Output tokens cost more than input tokens on every major API. Claude 4 Opus output is $75/M, five times the input rate. GPT-5 output is $40/M, four times its input rate. Reducing unnecessary verbosity in outputs is direct savings.

Two levers:

System prompt instruction on output length: "Be concise. Respond with exactly what's needed, no preamble or recap. Maximum 200 words unless more is explicitly required." This sounds trivial but makes a real difference. Unconstrained models add preamble ("Certainly! Let me help you with that..."), recap previous steps, and pad responses. A simple length constraint can reduce output tokens by 30-40% with no quality loss.

Max tokens parameter: Every API lets you set a maximum output token count. If your use case requires outputs under 500 tokens, set max_tokens: 600. This prevents runaway outputs from edge cases and also signals to the model that it should be brief.

For tool call outputs specifically: the model often produces verbose reasoning before the actual tool call JSON. You can instruct it to produce the tool call directly without preceding reasoning for simple steps. Save the reasoning output for complex decisions where it actually helps.

Putting it together: a real before/after

An agent I optimized was running invoice processing: receive invoice PDFs, extract line items, validate against purchase orders, flag discrepancies, and update a database. Before optimization, the agent was costing $0.82 per invoice processed.

Changes made:

Cached the system prompt (800 tokens) and tool definitions (1,200 tokens): cache hit rate 95%. Savings: $0.03/invoice.
Compressed tool call history after step 3: average history reduced from 6,200 tokens to 1,100 tokens per call. Savings: $0.11/invoice.
Routed extraction steps to Claude 3.5 Haiku, validation steps to Sonnet, discrepancy reasoning to Sonnet. Only escalated to Opus for invoices flagged as complex (about 8% of volume). Savings: $0.31/invoice.
Added max_tokens: 400 and a conciseness instruction. Output token reduction: ~35%. Savings: $0.09/invoice.

Total after optimization: $0.28/invoice. A 66% reduction. At 10,000 invoices per month, that went from $8,200/month to $2,800/month.

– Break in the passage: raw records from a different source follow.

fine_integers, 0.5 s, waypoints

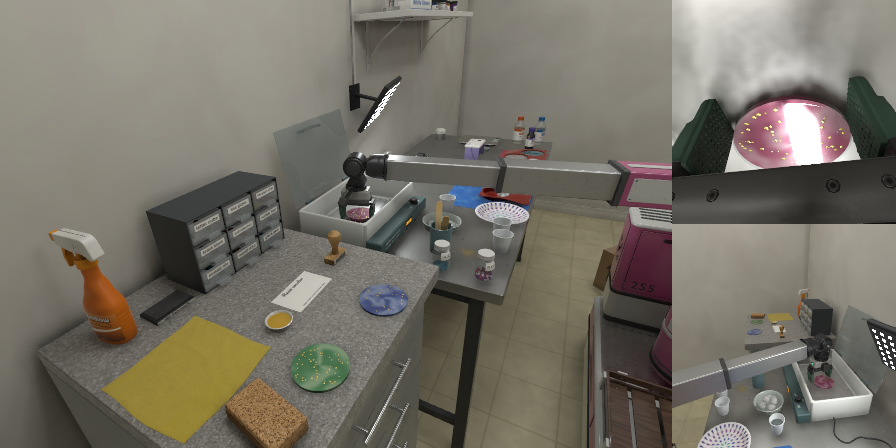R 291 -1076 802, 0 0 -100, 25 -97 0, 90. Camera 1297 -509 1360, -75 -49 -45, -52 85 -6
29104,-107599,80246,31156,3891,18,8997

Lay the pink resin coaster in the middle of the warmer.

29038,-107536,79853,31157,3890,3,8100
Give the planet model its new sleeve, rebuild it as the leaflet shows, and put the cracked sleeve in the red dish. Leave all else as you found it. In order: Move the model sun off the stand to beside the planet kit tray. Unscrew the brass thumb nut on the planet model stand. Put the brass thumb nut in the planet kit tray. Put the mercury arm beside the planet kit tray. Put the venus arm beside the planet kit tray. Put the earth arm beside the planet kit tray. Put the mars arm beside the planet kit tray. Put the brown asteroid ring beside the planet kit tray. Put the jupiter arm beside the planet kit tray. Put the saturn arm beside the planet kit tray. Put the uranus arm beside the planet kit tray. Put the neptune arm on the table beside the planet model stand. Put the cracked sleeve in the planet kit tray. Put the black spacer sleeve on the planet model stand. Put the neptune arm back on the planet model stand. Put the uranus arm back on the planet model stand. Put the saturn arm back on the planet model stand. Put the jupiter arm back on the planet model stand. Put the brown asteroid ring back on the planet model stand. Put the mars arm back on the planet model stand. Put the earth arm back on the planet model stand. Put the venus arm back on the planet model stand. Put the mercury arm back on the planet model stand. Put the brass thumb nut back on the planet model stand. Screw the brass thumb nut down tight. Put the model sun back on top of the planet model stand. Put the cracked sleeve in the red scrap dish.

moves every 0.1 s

The order of priority: model routing and prompt caching have the most impact per hour of engineering work. Context compression is the next priority. Output constraints are quick wins that are worth doing early.

What not to optimize prematurely

One warning: cost optimization can degrade agent quality in ways that aren't obvious until they fail in production.

Model routing introduces the risk of routing a hard problem to a cheap model. If your routing logic is wrong about what's "simple," you'll see agent failures on cases that seem like they should work. Start with conservative routing thresholds and measure quality metrics alongside cost metrics.

Aggressive context compression loses information. I've seen agents that compress context too aggressively end up forgetting that a constraint was specified in the first few steps, producing an output that violates it. Measure task completion quality, not just cost, after implementing compression.

The right sequence: first make the agent work reliably, then optimize cost while monitoring quality metrics. Cost optimization that breaks the agent isn't optimization, it's a different kind of expensive.